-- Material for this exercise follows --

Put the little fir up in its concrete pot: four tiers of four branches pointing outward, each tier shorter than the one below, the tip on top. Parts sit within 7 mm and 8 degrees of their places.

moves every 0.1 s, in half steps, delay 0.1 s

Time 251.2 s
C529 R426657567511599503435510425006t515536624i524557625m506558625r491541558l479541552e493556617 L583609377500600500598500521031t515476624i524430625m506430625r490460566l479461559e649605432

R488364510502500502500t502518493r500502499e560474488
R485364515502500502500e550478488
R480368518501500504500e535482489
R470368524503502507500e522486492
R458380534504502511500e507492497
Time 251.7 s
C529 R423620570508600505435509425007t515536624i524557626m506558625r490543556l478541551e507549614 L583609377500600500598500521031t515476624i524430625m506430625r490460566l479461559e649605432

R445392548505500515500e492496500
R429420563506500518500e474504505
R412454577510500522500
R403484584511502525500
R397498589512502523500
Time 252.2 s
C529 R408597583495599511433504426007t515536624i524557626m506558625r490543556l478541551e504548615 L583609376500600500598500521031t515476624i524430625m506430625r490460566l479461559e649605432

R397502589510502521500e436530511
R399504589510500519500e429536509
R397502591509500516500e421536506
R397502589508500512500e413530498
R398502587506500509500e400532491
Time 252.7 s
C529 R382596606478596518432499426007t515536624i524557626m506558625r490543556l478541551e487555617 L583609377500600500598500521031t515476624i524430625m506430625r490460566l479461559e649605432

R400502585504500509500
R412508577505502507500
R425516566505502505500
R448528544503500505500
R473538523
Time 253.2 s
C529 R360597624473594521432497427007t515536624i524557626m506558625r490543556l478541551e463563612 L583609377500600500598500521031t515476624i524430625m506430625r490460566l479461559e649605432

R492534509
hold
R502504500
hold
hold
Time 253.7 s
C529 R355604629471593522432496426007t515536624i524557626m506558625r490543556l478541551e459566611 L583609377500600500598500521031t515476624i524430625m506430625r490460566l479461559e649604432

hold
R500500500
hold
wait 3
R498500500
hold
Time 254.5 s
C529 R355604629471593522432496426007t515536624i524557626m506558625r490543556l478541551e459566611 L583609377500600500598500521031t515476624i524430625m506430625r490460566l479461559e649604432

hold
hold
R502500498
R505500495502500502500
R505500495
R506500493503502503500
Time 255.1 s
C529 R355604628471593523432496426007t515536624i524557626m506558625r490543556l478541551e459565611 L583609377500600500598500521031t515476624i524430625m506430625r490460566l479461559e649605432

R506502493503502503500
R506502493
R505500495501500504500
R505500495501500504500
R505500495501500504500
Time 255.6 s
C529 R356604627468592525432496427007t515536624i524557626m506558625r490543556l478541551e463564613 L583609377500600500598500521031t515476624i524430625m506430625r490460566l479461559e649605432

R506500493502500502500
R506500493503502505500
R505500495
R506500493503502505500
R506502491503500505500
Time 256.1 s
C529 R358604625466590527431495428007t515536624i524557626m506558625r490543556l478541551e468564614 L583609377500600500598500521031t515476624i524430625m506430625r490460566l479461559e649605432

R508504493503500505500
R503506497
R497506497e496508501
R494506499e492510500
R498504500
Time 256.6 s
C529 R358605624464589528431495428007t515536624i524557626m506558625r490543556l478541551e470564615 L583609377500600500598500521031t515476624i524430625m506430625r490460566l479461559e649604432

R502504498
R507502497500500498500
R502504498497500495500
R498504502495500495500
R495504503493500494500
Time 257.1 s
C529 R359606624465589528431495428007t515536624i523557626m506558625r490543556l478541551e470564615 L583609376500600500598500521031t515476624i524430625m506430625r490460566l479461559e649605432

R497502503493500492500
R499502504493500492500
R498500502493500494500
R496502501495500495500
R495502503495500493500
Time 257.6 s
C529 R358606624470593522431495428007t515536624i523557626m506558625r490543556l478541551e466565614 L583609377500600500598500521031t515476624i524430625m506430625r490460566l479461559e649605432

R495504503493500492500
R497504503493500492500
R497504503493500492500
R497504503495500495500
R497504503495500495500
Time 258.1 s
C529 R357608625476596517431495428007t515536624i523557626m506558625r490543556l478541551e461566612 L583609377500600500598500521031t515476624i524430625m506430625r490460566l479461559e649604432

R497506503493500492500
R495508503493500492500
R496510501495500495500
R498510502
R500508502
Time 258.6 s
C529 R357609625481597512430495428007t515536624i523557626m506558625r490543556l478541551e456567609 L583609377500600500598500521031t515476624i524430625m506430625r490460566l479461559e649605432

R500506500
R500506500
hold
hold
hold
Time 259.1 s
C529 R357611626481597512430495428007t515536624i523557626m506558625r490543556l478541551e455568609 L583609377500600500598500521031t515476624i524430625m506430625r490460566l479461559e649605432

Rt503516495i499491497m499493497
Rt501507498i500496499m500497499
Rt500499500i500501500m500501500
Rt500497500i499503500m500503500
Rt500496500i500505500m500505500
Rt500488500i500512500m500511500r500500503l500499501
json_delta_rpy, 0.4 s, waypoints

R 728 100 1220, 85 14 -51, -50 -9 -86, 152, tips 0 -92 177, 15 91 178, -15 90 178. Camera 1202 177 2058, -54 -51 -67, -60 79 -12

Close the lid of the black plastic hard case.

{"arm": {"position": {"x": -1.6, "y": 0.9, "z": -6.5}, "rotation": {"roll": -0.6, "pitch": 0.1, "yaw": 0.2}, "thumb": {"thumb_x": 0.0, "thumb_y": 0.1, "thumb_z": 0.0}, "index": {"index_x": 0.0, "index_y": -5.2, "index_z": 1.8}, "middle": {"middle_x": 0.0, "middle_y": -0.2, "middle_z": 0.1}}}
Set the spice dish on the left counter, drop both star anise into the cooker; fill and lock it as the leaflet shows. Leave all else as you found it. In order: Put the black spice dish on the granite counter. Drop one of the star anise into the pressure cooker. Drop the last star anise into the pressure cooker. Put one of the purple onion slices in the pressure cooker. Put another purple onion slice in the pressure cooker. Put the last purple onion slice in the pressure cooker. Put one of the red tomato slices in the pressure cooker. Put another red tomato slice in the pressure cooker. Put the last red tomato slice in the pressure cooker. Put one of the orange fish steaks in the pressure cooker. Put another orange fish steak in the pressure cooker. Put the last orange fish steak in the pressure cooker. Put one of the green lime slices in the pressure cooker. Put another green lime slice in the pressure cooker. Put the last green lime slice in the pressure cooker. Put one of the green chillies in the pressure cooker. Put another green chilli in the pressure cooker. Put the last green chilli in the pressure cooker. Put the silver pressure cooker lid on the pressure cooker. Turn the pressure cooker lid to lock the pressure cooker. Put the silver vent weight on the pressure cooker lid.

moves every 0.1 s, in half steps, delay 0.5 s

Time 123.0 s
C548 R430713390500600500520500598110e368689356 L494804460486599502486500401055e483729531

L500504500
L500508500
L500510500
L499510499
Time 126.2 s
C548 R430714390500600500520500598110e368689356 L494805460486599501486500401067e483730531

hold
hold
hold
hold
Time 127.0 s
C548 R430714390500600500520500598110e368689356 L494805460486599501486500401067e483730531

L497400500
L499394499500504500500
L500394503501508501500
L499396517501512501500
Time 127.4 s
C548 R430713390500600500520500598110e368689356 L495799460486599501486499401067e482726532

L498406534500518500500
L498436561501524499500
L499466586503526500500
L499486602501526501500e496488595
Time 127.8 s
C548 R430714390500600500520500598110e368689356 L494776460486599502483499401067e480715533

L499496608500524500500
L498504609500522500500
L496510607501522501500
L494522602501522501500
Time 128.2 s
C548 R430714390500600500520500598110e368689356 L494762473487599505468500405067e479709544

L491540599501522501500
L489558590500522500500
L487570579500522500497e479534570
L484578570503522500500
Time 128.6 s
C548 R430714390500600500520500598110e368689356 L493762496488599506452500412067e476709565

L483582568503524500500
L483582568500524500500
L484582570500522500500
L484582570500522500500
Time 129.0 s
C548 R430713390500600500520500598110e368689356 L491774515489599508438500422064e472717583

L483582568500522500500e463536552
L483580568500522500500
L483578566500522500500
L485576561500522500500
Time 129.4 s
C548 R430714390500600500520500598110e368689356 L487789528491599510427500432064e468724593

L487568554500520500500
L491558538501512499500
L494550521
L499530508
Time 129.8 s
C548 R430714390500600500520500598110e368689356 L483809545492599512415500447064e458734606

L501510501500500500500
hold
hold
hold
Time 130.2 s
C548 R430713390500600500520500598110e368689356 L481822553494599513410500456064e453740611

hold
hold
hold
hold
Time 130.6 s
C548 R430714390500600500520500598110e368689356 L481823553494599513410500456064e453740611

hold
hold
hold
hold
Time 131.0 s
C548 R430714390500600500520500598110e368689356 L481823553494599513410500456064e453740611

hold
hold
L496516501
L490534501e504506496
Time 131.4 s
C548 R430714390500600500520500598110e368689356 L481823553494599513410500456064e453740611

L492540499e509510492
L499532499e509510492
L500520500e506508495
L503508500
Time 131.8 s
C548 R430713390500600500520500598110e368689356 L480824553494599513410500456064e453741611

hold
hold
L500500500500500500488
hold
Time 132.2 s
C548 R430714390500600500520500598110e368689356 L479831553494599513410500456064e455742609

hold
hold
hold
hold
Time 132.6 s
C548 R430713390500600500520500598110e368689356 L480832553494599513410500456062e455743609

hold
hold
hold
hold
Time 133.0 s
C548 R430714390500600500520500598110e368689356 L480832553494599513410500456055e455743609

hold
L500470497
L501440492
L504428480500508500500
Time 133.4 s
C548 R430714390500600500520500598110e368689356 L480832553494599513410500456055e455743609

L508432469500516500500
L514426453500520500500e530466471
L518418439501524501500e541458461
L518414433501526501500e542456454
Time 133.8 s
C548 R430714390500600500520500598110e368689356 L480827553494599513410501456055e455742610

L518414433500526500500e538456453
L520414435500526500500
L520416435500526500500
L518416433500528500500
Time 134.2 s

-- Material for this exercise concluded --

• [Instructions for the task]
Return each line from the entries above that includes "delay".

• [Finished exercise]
moves every 0.1 s, in half steps, delay 0.1 s
moves every 0.1 s, in half steps, delay 0.5 s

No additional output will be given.